By one means or another - subsidy or crime - they will do their best to survive with the tools they have, and it matters very little what moral censure or social engineering we direct against them. If they could change, they already have more than enough motivation to do so without piling insult upon incapacity.
Furthermore, our approach to poverty in general is isolative, effectively forcing the poor into ghettos where they have no contact with "real people." This of course makes any talents and virtues they might have utterly inaccessible to the culture as a whole. That, aside from being moderately evil is conspicuously stupid, particularly in a nation where the vast majority of our citizens are a paycheck away from feeling lucky to have a place to live in a ghetto.
Rhetorical question: What is the most common cause for bankruptcy and job loss?
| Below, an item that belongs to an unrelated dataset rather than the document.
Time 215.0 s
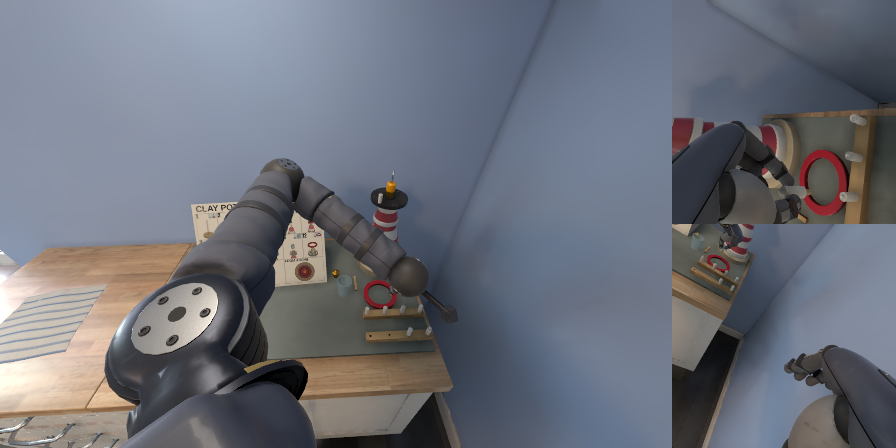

The answer, of course, is "Medical Expenses." And that's even in the case where people have medical insurance.
In civilized nations, it's recognized that universal health care with minimal hassle and expense is a universal concern, and therefore, it's a reasonable thing for government to be doing, so that the risks and expenses are distributed as widely as possible and the expenses shared across the whole of the economy.
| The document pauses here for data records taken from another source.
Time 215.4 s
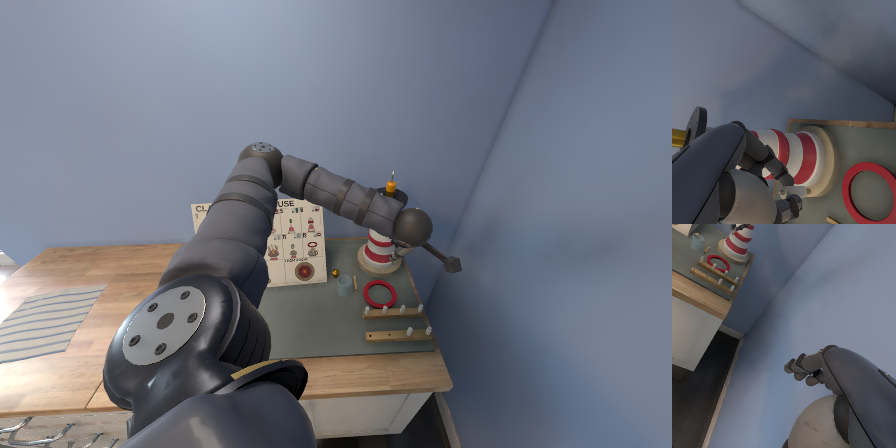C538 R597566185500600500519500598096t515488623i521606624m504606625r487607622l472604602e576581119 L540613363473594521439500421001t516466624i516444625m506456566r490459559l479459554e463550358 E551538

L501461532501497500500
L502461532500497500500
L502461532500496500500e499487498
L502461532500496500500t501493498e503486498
There are many different ways to go about doing it, some work better than others, but there is no reasonable argument that can counter the evident positive results contrasted with the results of our own, equally expensive, non-performing system.
Indeed, I would argue that it's one of the few really obvious government mandates, now that it is inarguably both economically and practically possible to address the issue at all. If things that may become a critical threat to any citizen at any time are NOT something our governments are concerned with, what the hell are we paying them for?
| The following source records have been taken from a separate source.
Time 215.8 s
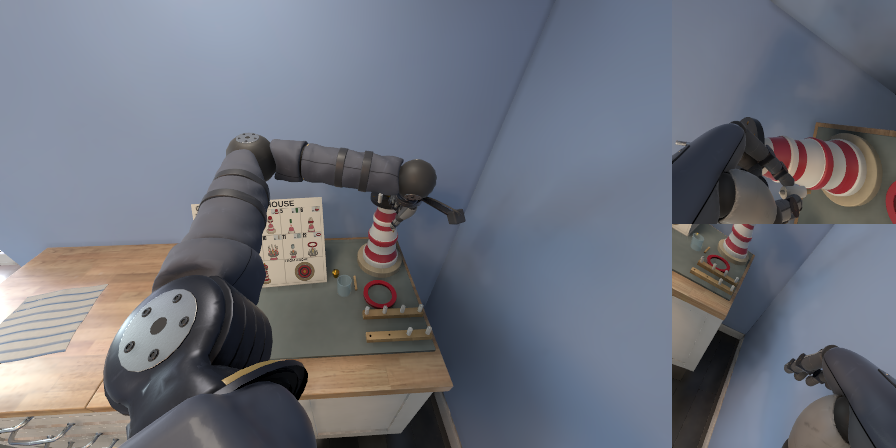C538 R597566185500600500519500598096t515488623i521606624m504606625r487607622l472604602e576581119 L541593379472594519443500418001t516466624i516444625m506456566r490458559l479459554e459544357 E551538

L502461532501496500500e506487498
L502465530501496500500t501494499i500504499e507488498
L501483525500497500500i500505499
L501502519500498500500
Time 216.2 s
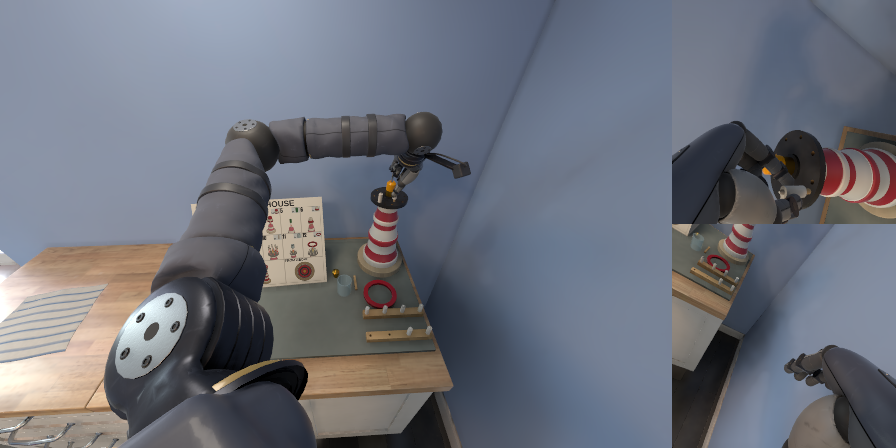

My final thought is that Liberty cannot be and must not be ever considered to be conditional on any standard of "ought" or "should." I could construct an ethical argument, both long and compelling, but I'll short-cut it as being moot.
No system or philosophy of government or social organization that let a theoretical ideal of a proper citizen trump the reality of the variable nature of people has ever long survived, much less prospered.
Visit any nation which has fallen into domination by religious fanaticism of any stripe. Or consider, if you will, the track record of equally fanatical secular movements such as Maoism or Marxism.
Liberty, in order for it to be Liberty, requires that Liberty exist for all, that it never be conditional on wealth, privilege, access to power or politically correct behavior - save the necessary restrictions on interpersonal and mob violence we all have an inherent right to protect ourselves against and therefore must be the most fundamental duty of government to ensure.
We must all be free to make mistakes and we deserve government that values and encourages people exploring the limits of liberty to see what of interest may be found. This encouragement of creative ferment and a toleration of those who try and fail also creates a context where more successes occur in an absolute sense - simply by empowering people to take the risk in the first place.
It may seem counter-intuitive that a libertarian goal of maximizing freedom for all may actually require some approaches common to socialism - but in the end, it's not the means, but the end that makes a society what it is.